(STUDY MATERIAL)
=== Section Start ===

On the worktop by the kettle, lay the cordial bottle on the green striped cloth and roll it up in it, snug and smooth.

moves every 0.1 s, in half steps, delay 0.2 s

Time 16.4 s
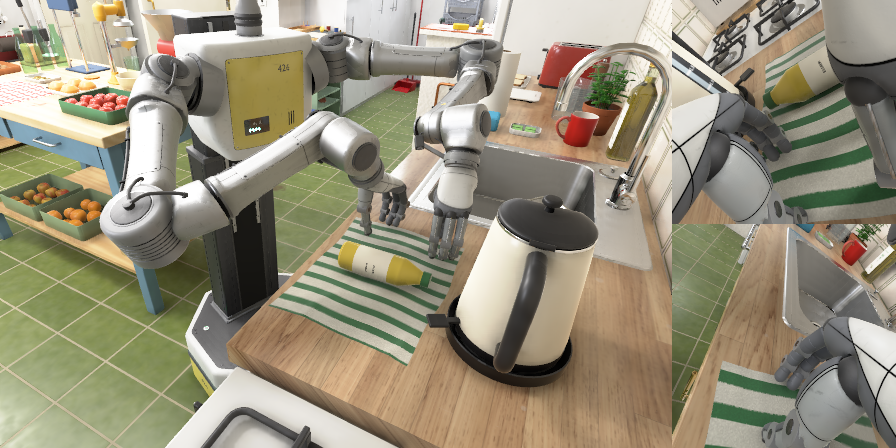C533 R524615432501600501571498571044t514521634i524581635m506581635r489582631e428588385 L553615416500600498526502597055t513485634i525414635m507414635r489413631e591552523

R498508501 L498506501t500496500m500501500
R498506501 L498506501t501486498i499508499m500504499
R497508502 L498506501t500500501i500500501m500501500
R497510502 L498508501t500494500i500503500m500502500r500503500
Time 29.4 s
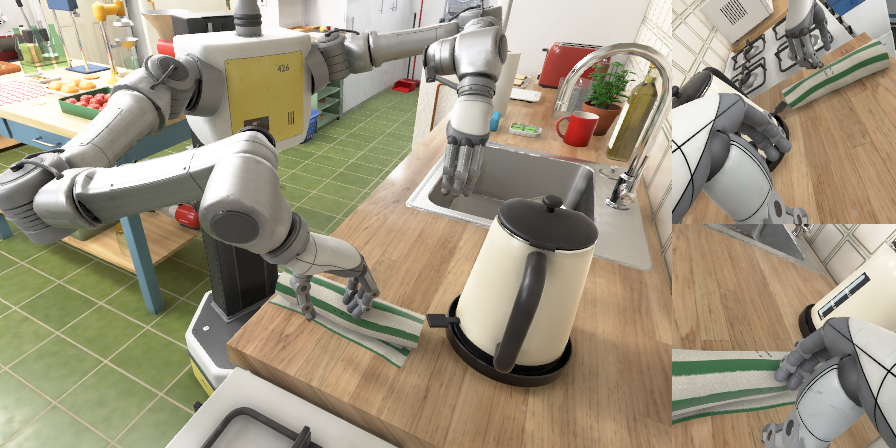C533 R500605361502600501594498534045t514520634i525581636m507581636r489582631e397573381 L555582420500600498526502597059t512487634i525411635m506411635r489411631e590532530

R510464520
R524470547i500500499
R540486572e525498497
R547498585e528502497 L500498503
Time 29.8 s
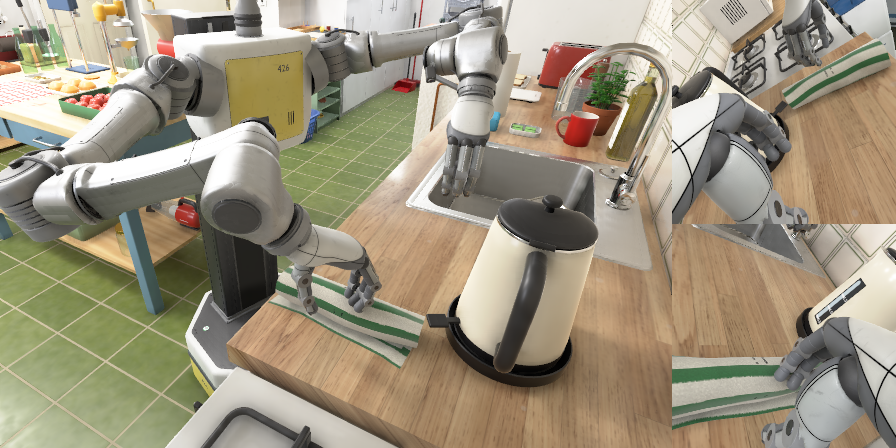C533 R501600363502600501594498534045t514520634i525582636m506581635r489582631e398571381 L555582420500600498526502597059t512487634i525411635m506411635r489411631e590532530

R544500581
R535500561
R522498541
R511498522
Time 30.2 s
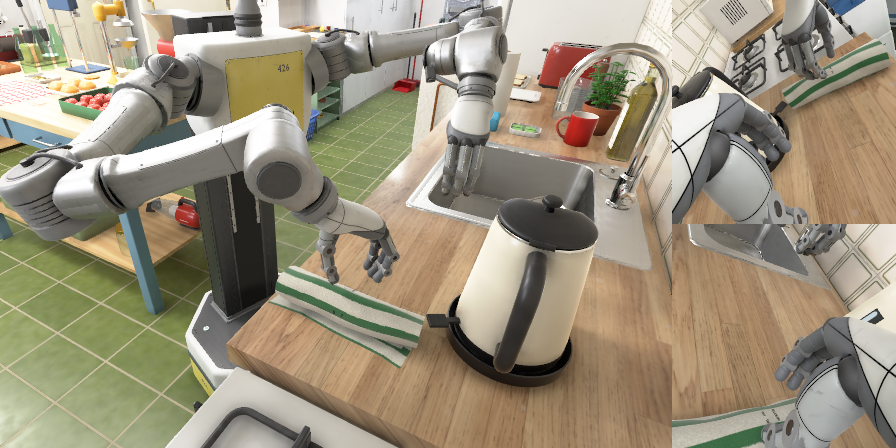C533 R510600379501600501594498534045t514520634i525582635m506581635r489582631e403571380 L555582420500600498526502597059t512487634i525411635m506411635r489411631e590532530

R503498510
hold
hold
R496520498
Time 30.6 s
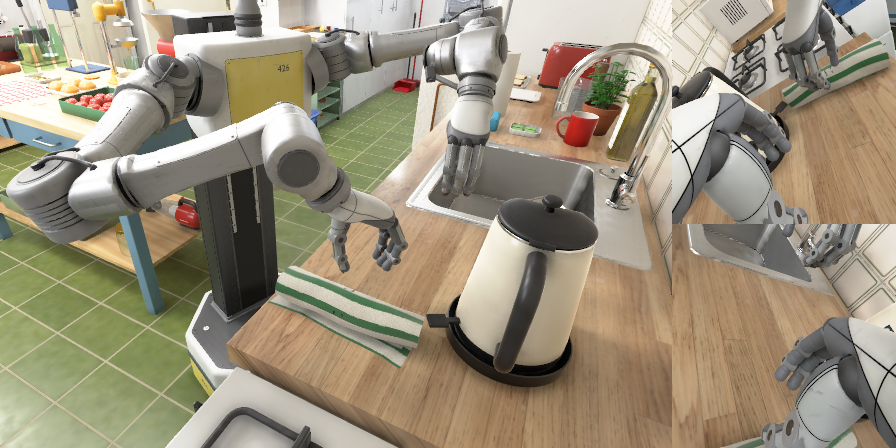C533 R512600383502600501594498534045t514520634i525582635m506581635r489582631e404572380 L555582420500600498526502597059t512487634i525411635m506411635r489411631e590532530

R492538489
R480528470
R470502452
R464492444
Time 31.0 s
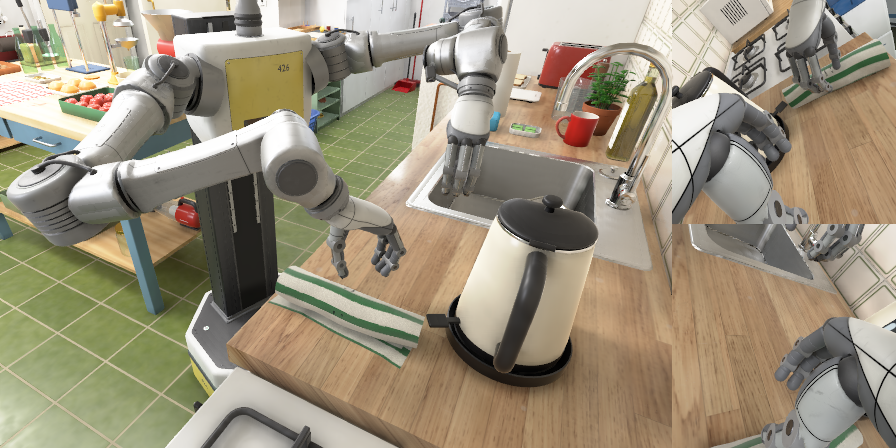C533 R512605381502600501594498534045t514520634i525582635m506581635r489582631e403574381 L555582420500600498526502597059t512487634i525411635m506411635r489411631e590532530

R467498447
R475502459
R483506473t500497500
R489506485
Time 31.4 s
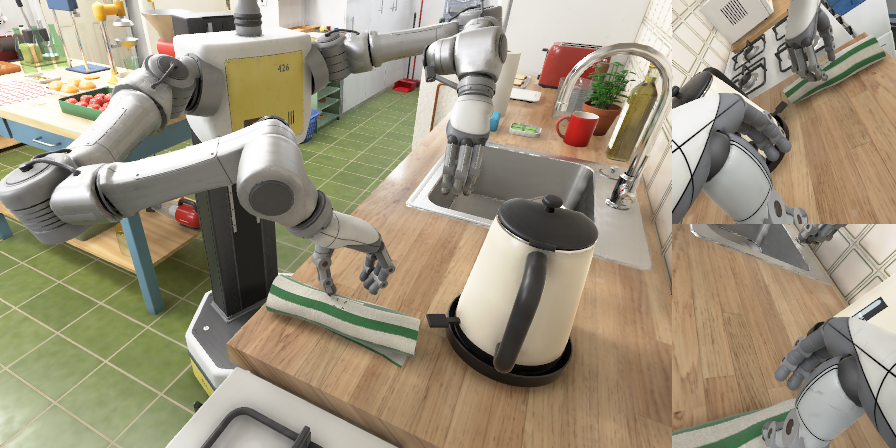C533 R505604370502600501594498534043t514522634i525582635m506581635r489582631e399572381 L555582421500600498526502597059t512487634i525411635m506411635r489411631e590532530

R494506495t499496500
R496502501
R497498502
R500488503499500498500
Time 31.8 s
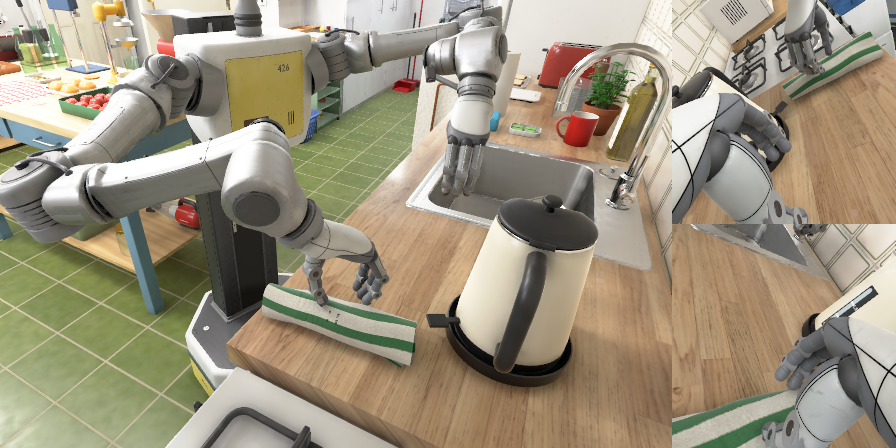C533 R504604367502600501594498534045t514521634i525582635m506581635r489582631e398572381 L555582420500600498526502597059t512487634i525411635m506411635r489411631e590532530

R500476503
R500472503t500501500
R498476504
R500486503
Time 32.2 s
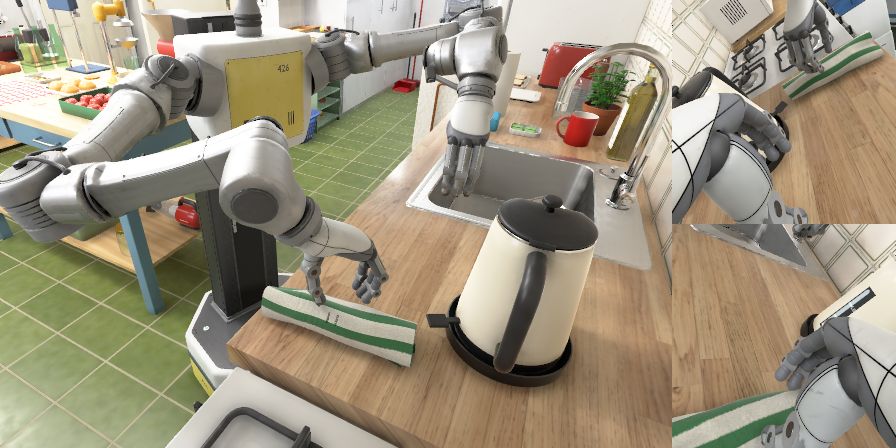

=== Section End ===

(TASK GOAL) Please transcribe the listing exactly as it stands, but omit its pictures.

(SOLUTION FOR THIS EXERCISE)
On the worktop by the kettle, lay the cordial bottle on the green striped cloth and roll it up in it, snug and smooth.

moves every 0.1 s, in half steps, delay 0.2 s

Time 16.4 s
C533 R524615432501600501571498571044t514521634i524581635m506581635r489582631e428588385 L553615416500600498526502597055t513485634i525414635m507414635r489413631e591552523

R498508501 L498506501t500496500m500501500
R498506501 L498506501t501486498i499508499m500504499
R497508502 L498506501t500500501i500500501m500501500
R497510502 L498508501t500494500i500503500m500502500r500503500
Time 29.4 s
C533 R500605361502600501594498534045t514520634i525581636m507581636r489582631e397573381 L555582420500600498526502597059t512487634i525411635m506411635r489411631e590532530

R510464520
R524470547i500500499
R540486572e525498497
R547498585e528502497 L500498503
Time 29.8 s
C533 R501600363502600501594498534045t514520634i525582636m506581635r489582631e398571381 L555582420500600498526502597059t512487634i525411635m506411635r489411631e590532530

R544500581
R535500561
R522498541
R511498522
Time 30.2 s
C533 R510600379501600501594498534045t514520634i525582635m506581635r489582631e403571380 L555582420500600498526502597059t512487634i525411635m506411635r489411631e590532530

R503498510
hold
hold
R496520498
Time 30.6 s
C533 R512600383502600501594498534045t514520634i525582635m506581635r489582631e404572380 L555582420500600498526502597059t512487634i525411635m506411635r489411631e590532530

R492538489
R480528470
R470502452
R464492444
Time 31.0 s
C533 R512605381502600501594498534045t514520634i525582635m506581635r489582631e403574381 L555582420500600498526502597059t512487634i525411635m506411635r489411631e590532530

R467498447
R475502459
R483506473t500497500
R489506485
Time 31.4 s
C533 R505604370502600501594498534043t514522634i525582635m506581635r489582631e399572381 L555582421500600498526502597059t512487634i525411635m506411635r489411631e590532530

R494506495t499496500
R496502501
R497498502
R500488503499500498500
Time 31.8 s
C533 R504604367502600501594498534045t514521634i525582635m506581635r489582631e398572381 L555582420500600498526502597059t512487634i525411635m506411635r489411631e590532530

R500476503
R500472503t500501500
R498476504
R500486503
Time 32.2 s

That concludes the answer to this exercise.